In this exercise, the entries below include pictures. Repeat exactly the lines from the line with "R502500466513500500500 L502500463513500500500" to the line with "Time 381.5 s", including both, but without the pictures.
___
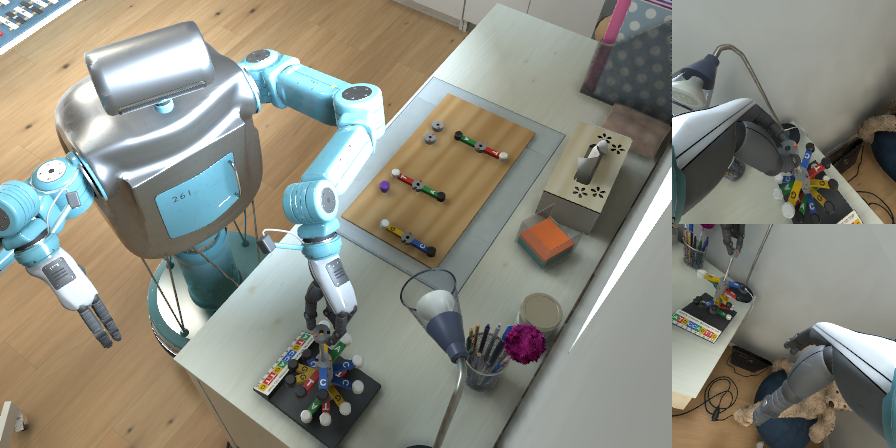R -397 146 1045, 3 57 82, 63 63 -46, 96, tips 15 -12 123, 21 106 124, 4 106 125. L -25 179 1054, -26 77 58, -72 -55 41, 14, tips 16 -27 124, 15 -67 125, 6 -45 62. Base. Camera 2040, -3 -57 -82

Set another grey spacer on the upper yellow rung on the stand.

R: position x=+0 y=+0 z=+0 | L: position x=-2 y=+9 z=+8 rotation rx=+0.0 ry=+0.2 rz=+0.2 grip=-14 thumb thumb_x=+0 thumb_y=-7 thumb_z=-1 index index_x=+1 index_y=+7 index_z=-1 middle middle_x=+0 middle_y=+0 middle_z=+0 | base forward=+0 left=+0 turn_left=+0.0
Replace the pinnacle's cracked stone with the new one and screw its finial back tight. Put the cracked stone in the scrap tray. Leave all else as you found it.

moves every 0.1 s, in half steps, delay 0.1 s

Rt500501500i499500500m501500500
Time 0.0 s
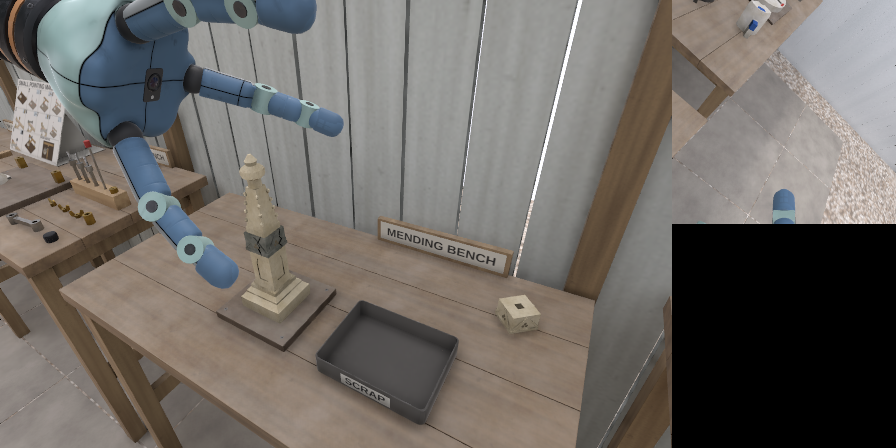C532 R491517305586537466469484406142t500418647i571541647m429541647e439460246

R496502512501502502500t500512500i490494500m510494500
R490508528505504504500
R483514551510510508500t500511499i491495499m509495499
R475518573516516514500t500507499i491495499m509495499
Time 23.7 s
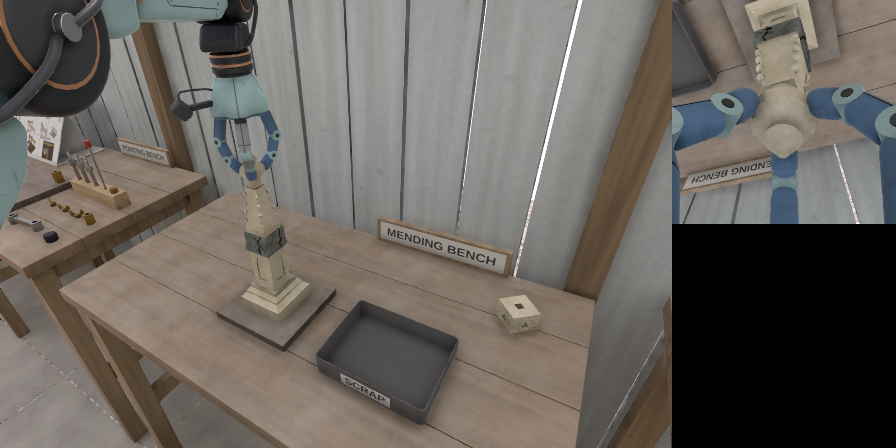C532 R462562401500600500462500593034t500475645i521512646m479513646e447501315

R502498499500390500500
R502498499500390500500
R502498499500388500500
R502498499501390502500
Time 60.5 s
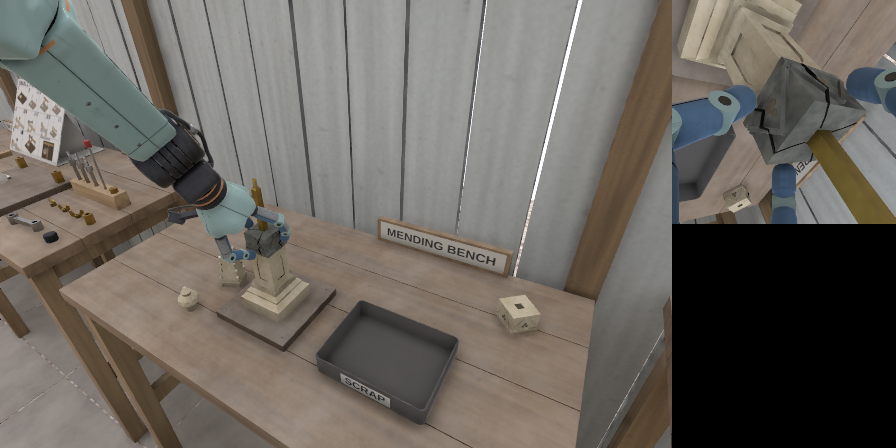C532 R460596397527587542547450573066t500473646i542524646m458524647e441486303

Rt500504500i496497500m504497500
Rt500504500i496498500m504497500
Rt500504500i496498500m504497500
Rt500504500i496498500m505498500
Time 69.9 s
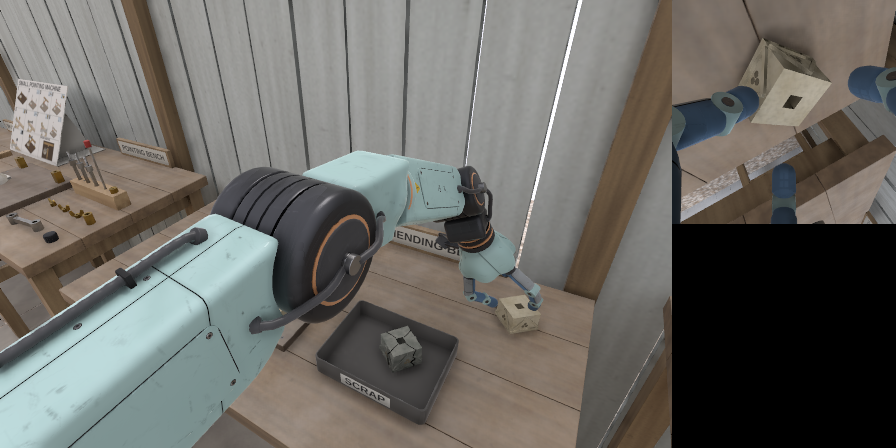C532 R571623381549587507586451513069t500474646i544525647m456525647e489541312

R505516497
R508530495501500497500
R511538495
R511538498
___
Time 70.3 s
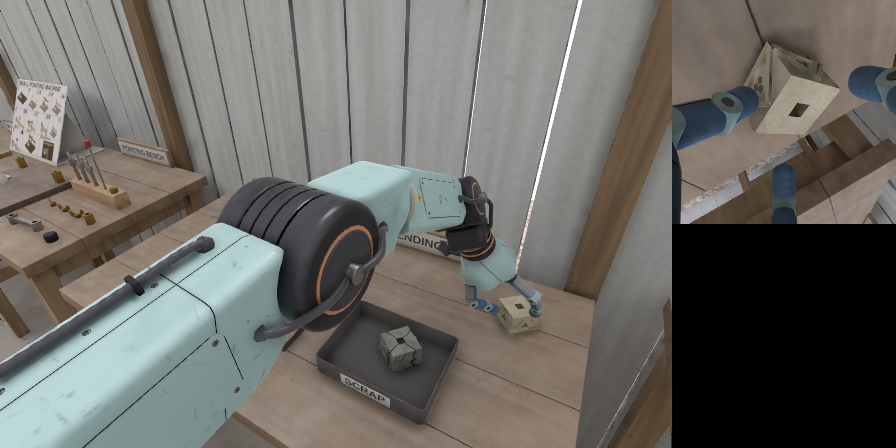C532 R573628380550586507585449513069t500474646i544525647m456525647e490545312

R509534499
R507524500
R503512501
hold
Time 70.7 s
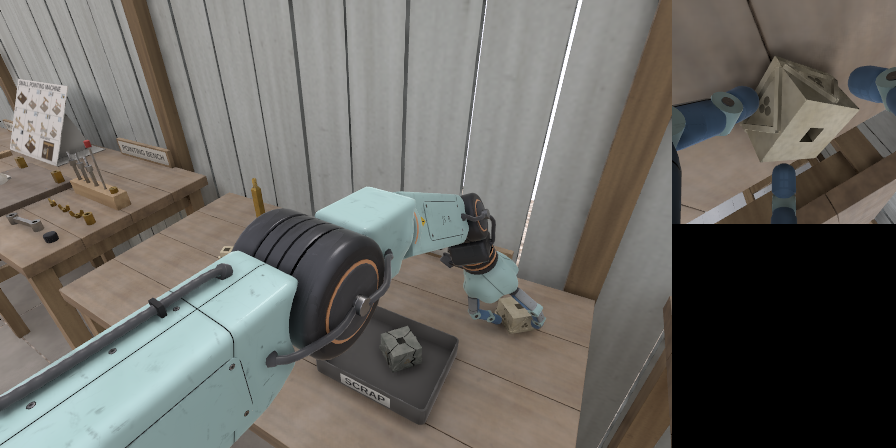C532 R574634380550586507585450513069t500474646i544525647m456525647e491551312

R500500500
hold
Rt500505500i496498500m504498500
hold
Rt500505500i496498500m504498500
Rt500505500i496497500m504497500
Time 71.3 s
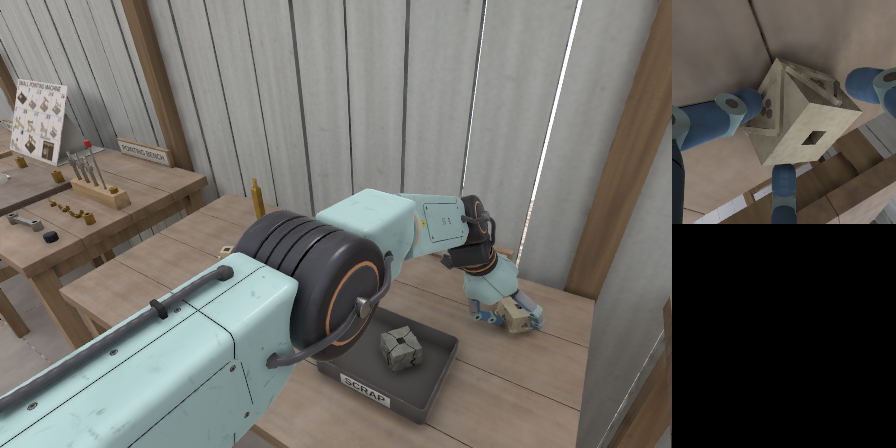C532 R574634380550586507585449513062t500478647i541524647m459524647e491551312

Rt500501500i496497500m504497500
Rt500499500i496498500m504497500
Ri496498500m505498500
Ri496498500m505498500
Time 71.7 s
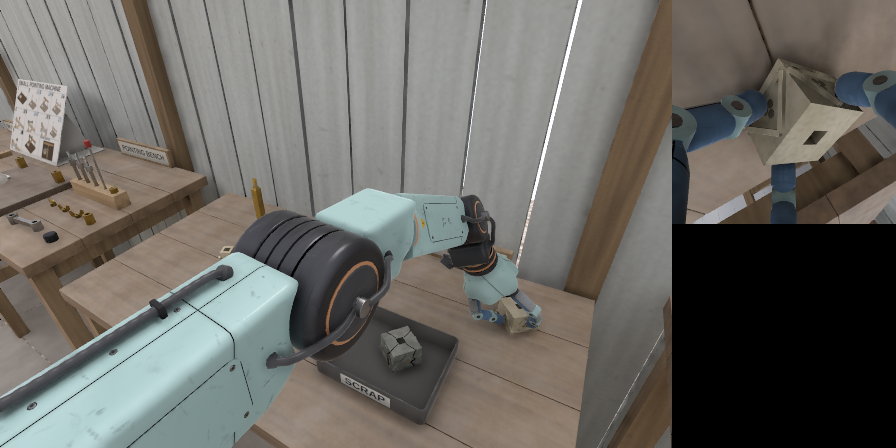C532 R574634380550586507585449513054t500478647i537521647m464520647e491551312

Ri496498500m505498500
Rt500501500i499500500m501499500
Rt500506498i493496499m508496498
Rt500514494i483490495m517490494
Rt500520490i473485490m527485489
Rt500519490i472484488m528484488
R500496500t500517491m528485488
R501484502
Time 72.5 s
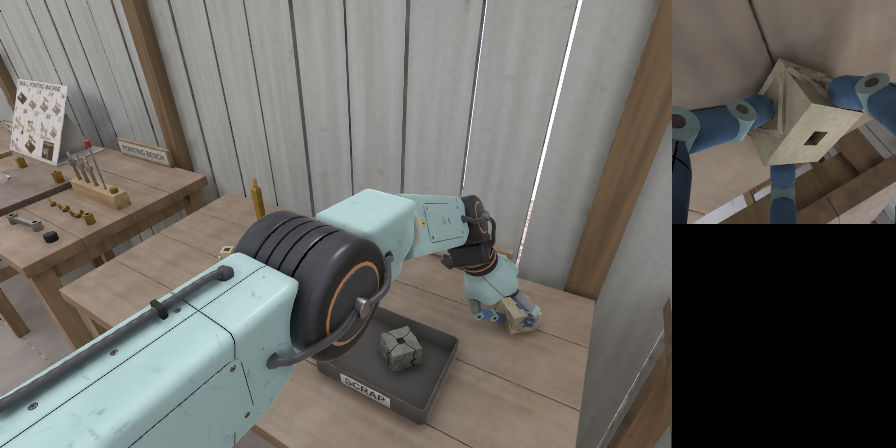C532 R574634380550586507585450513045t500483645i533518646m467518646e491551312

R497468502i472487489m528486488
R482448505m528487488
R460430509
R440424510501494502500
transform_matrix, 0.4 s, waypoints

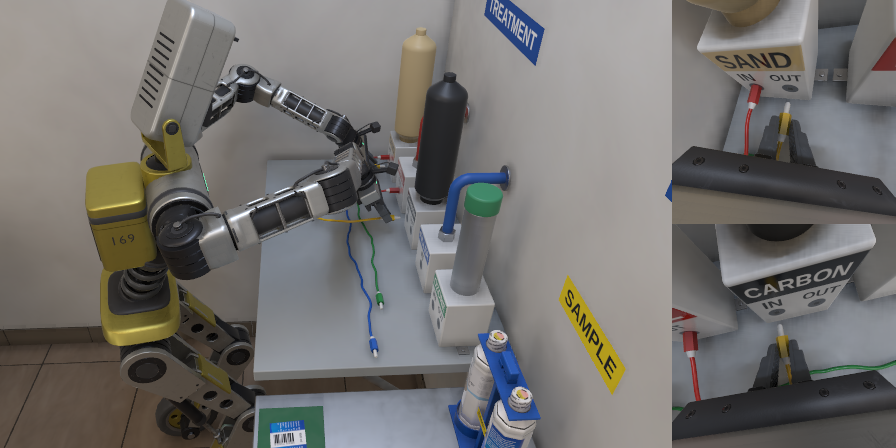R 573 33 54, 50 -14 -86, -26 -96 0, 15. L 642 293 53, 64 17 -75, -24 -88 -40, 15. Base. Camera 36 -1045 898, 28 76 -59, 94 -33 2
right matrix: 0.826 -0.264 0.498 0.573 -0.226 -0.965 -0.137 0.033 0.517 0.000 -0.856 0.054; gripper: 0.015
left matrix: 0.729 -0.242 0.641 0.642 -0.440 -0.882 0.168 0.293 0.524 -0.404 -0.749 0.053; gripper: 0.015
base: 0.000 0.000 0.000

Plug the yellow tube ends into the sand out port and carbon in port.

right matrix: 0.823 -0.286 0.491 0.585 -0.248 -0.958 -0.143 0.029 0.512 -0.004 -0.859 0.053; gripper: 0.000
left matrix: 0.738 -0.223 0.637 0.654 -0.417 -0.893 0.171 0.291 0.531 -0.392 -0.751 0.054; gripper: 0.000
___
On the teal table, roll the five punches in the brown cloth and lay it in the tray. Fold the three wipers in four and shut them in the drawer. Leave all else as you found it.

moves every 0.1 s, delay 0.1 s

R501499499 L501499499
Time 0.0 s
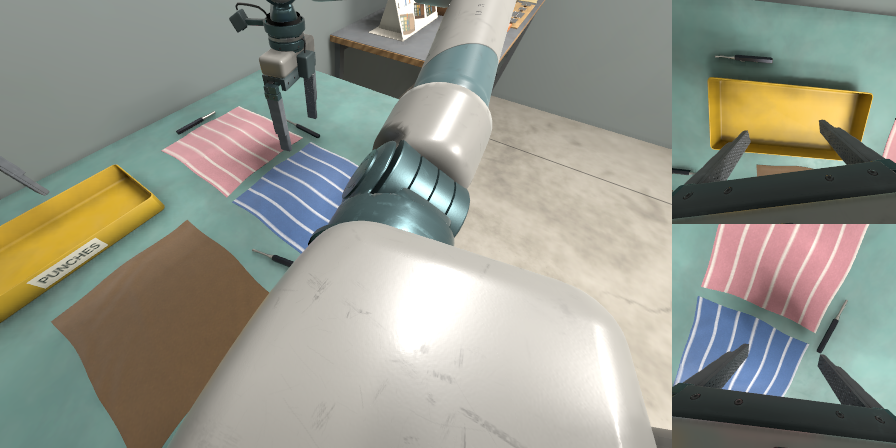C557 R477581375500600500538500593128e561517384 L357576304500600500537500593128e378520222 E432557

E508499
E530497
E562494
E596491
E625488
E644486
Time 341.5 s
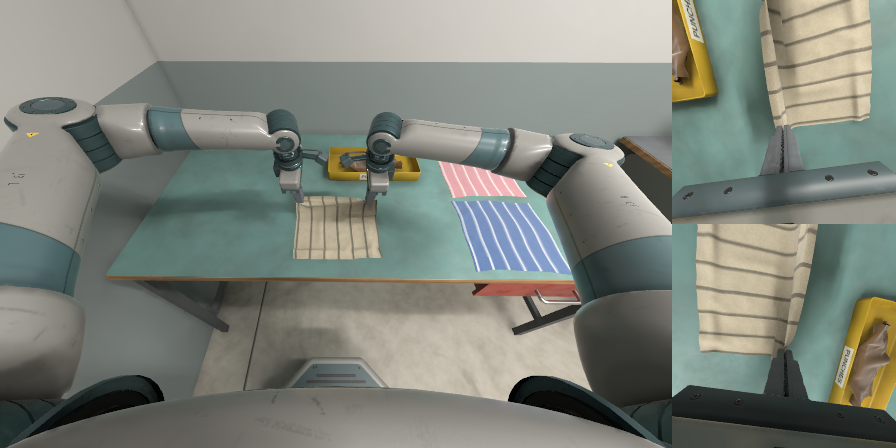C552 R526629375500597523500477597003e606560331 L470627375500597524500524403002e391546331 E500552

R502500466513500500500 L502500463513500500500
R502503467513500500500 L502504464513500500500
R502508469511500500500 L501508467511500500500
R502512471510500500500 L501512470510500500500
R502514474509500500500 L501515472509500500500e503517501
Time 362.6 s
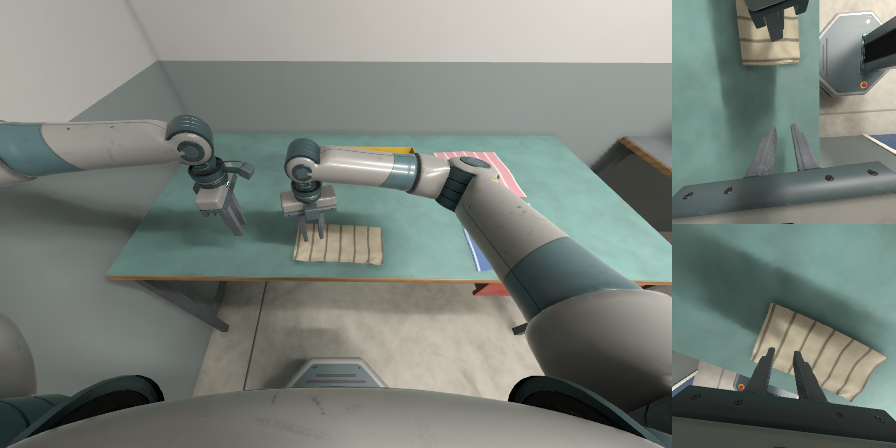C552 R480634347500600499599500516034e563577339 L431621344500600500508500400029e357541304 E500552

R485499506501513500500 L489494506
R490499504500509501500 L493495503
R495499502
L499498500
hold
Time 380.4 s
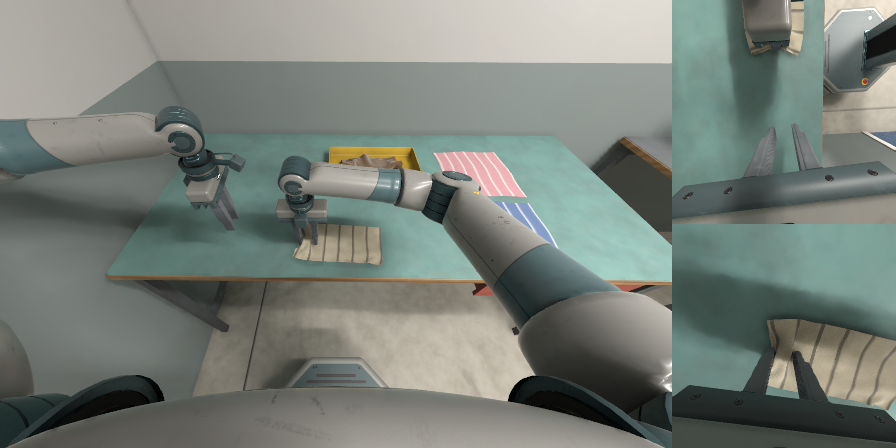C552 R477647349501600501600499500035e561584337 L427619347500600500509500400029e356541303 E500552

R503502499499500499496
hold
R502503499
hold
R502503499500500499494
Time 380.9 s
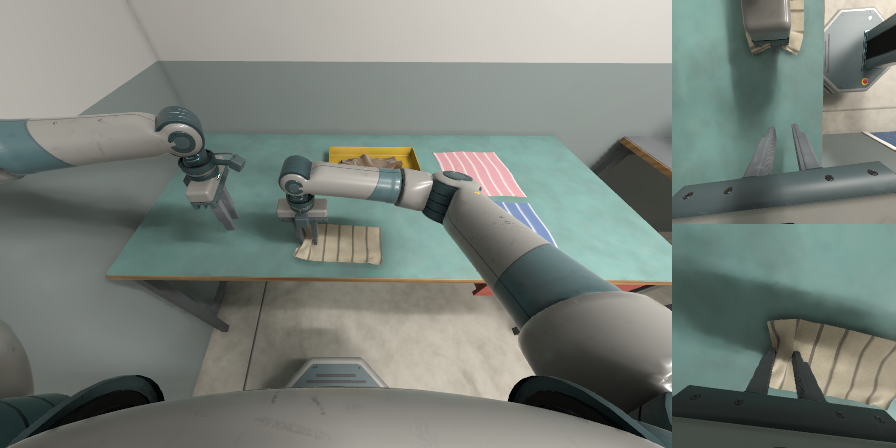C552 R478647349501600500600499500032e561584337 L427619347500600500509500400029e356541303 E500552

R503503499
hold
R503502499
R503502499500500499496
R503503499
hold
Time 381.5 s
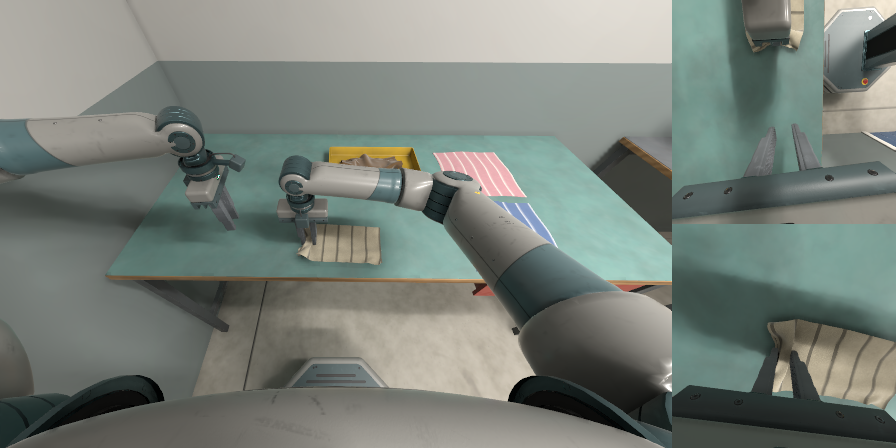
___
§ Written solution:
R502500466513500500500 L502500463513500500500
R502503467513500500500 L502504464513500500500
R502508469511500500500 L501508467511500500500
R502512471510500500500 L501512470510500500500
R502514474509500500500 L501515472509500500500e503517501
Time 362.6 s
C552 R480634347500600499599500516034e563577339 L431621344500600500508500400029e357541304 E500552

R485499506501513500500 L489494506
R490499504500509501500 L493495503
R495499502
L499498500
hold
Time 380.4 s
C552 R477647349501600501600499500035e561584337 L427619347500600500509500400029e356541303 E500552

R503502499499500499496
hold
R502503499
hold
R502503499500500499494
Time 380.9 s
C552 R478647349501600500600499500032e561584337 L427619347500600500509500400029e356541303 E500552

R503503499
hold
R503502499
R503502499500500499496
R503503499
hold
Time 381.5 s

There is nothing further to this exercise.